Counterexample-Guided Repair of Reinforcement Learning Systems Using Safety Critics
David Boetius, Stefan Leue
TL;DR
The paper addresses unsafe behavior in deep reinforcement learning by proposing a counterexample-guided repair framework that uses learnable safety critics to quantify safety and guide repair. It formalizes safe RL within a CMDP and introduces safety critics that predict safety margins from state trajectories, enabling gradient-based constrained optimization to remove counterexamples. The method alternates between identifying counterexamples and removing them, while simultaneously repairing the safety critic to avoid forgetting previous counterexamples, and it discusses termination concerns and practical mitigations.
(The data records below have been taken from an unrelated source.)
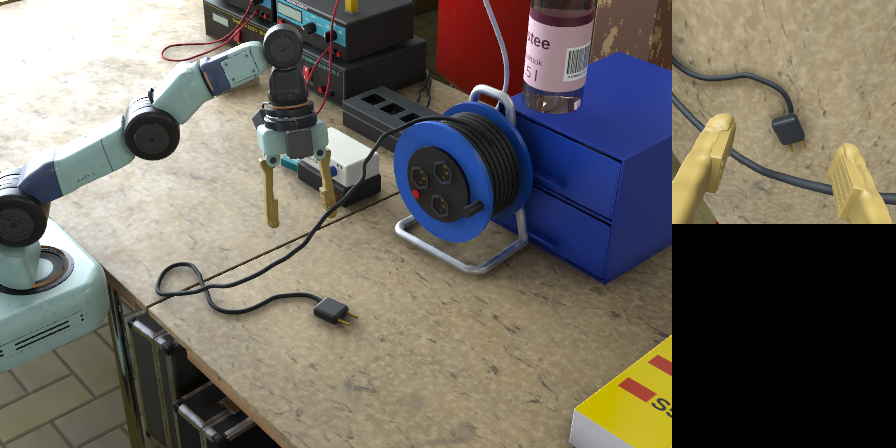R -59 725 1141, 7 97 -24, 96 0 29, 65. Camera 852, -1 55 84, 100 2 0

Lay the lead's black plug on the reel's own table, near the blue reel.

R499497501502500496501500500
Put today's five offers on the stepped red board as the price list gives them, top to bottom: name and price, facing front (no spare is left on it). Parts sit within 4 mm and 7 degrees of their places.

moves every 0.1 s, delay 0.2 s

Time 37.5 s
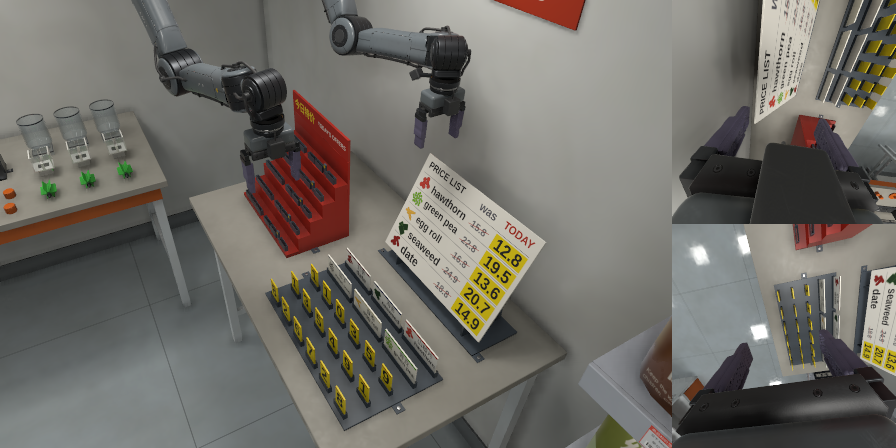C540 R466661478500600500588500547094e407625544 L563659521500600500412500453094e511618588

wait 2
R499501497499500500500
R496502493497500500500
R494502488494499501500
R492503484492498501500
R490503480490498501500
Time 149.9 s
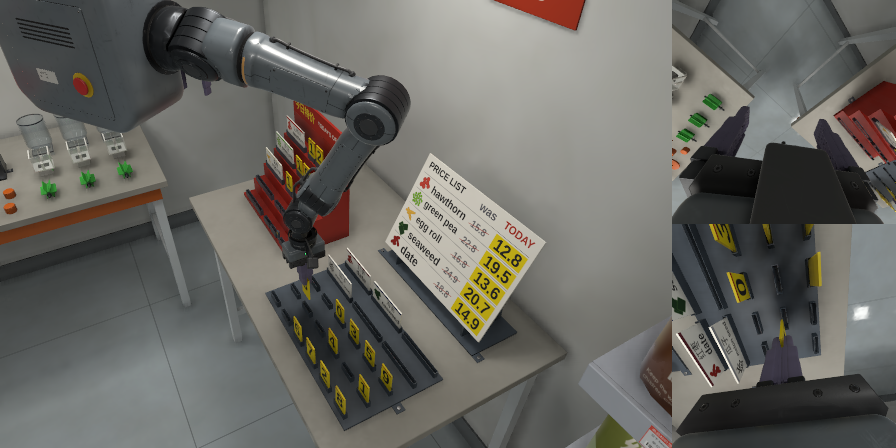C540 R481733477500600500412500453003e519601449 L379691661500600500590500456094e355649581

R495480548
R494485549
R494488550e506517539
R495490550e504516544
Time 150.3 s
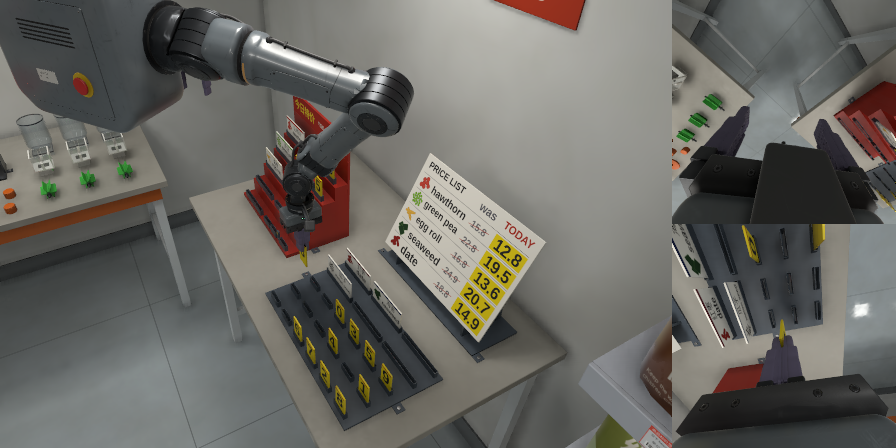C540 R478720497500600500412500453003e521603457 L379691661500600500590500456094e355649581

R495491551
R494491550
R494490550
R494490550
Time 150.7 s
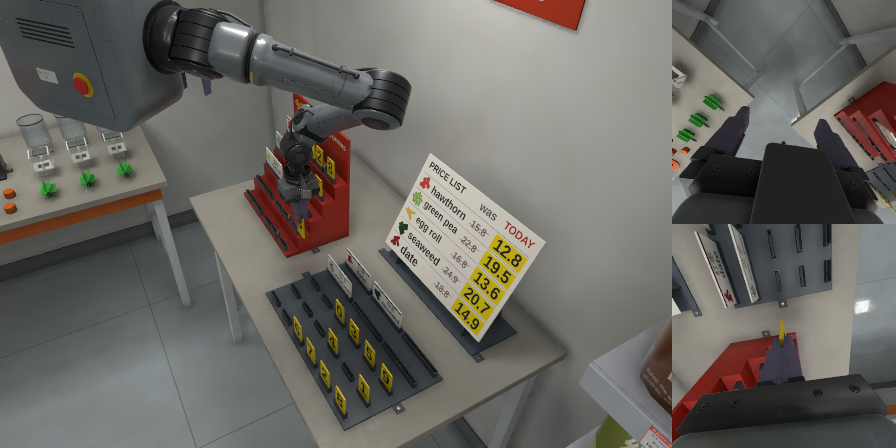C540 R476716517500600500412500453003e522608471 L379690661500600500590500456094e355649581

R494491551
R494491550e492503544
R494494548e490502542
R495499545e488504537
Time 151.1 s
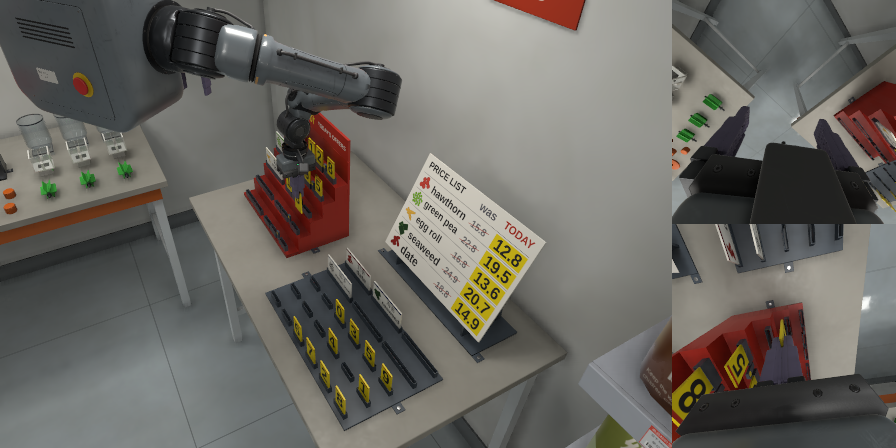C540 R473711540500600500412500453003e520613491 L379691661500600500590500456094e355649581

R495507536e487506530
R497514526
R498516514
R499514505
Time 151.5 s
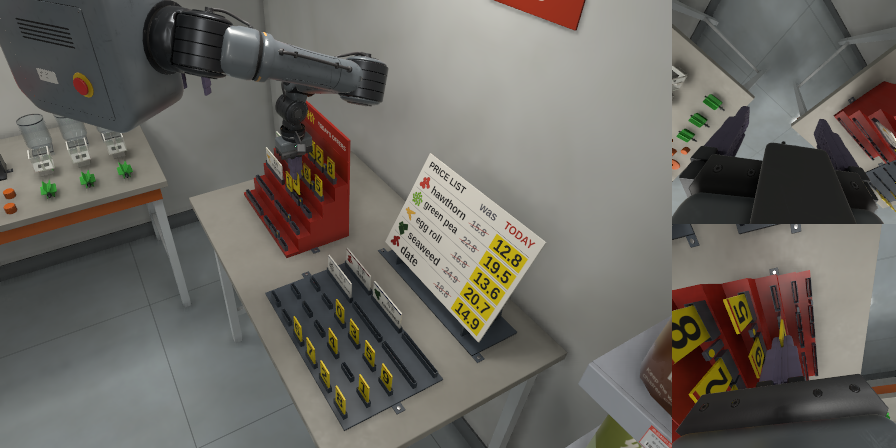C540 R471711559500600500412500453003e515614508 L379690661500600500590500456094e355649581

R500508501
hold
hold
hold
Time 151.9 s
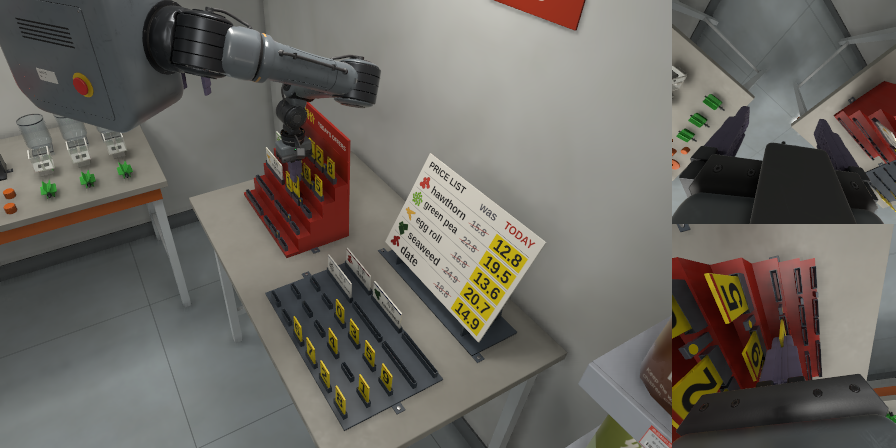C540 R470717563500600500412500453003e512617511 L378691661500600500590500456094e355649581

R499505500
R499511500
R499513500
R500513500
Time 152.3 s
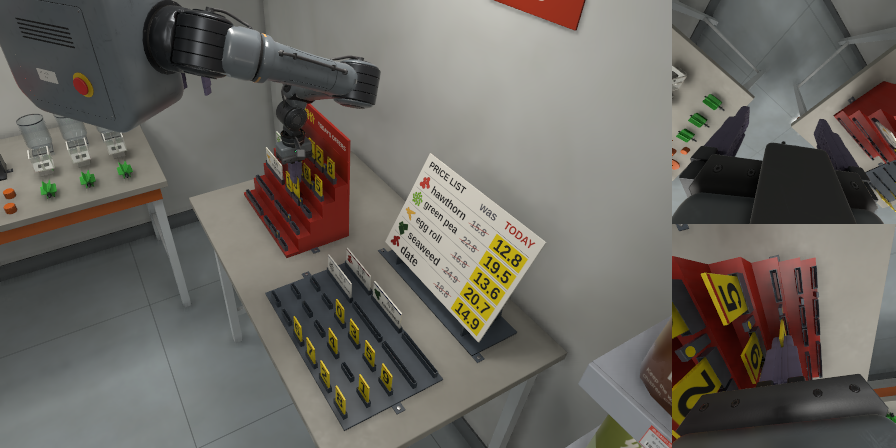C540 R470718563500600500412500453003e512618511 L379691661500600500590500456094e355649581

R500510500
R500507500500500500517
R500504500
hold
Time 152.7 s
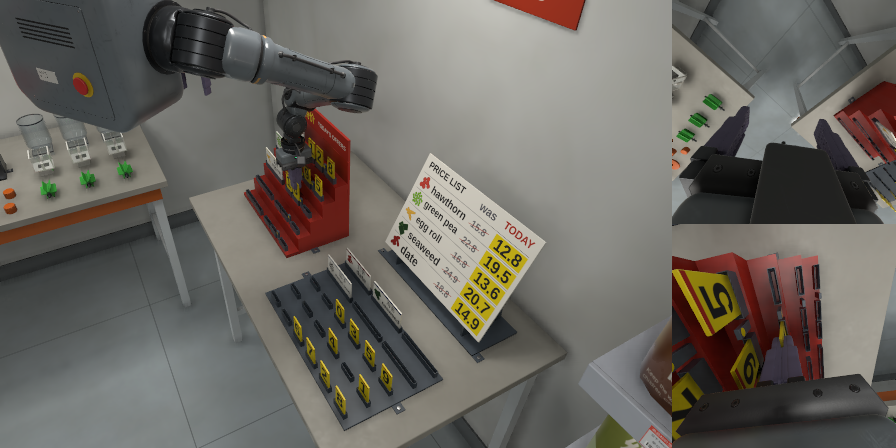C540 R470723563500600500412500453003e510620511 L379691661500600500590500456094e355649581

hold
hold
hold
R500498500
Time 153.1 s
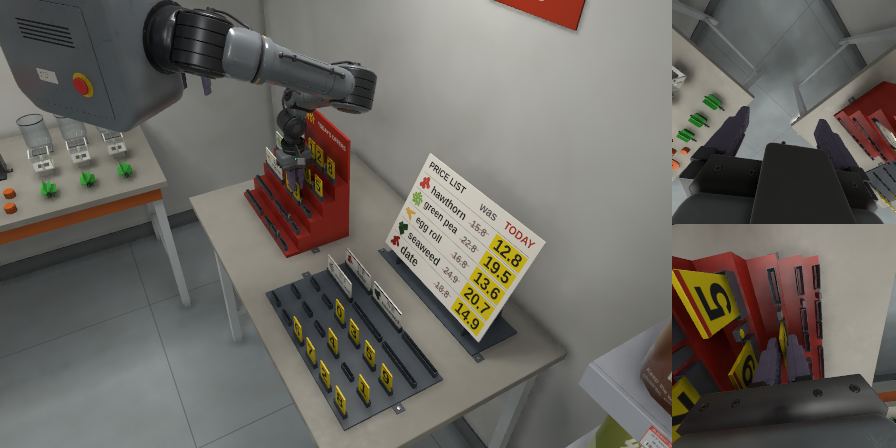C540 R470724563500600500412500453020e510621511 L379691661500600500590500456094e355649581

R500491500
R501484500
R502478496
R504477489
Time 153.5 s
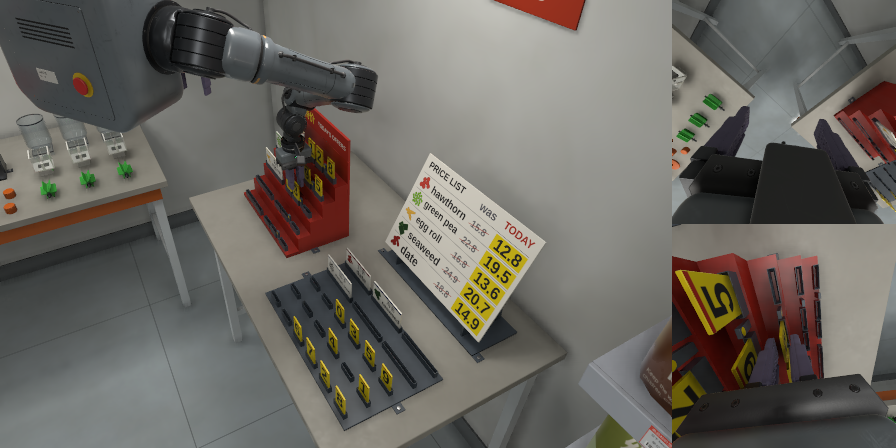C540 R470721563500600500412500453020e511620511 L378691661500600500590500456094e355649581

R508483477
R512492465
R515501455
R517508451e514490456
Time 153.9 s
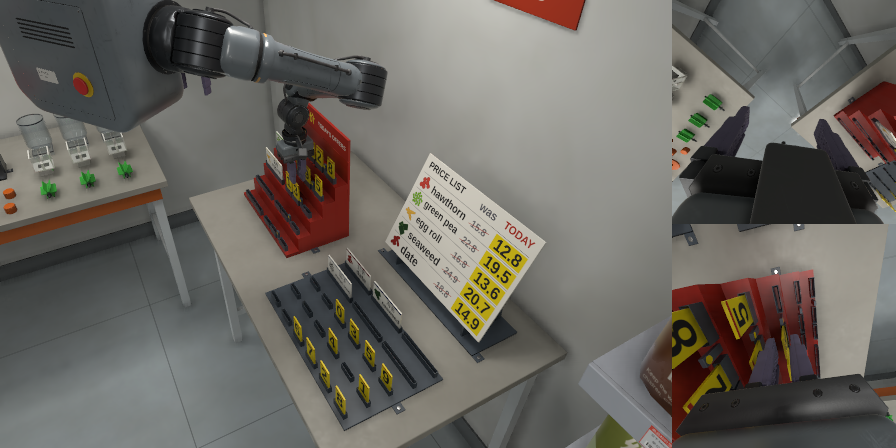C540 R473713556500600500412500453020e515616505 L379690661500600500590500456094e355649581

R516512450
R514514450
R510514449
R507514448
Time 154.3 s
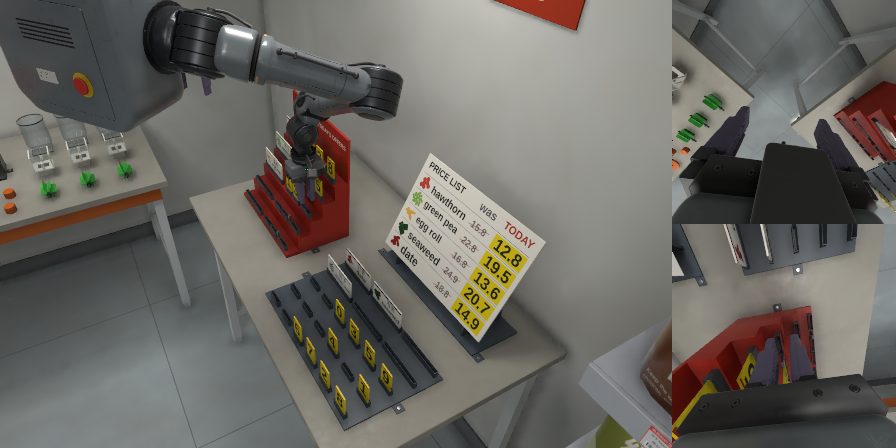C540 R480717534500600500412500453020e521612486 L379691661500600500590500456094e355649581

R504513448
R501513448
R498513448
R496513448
Overall, the work aims to enable safe RL without costly full retraining or abstraction-based methods, with future work focusing on empirical evaluation and comparisons to existing safe-RL approaches.
Abstract
Naively trained Deep Reinforcement Learning agents may fail to satisfy vital safety constraints. To avoid costly retraining, we may desire to repair a previously trained reinforcement learning agent to obviate unsafe behaviour. We devise a counterexample-guided repair algorithm for repairing reinforcement learning systems leveraging safety critics. The algorithm jointly repairs a reinforcement learning agent and a safety critic using gradient-based constrained optimisation.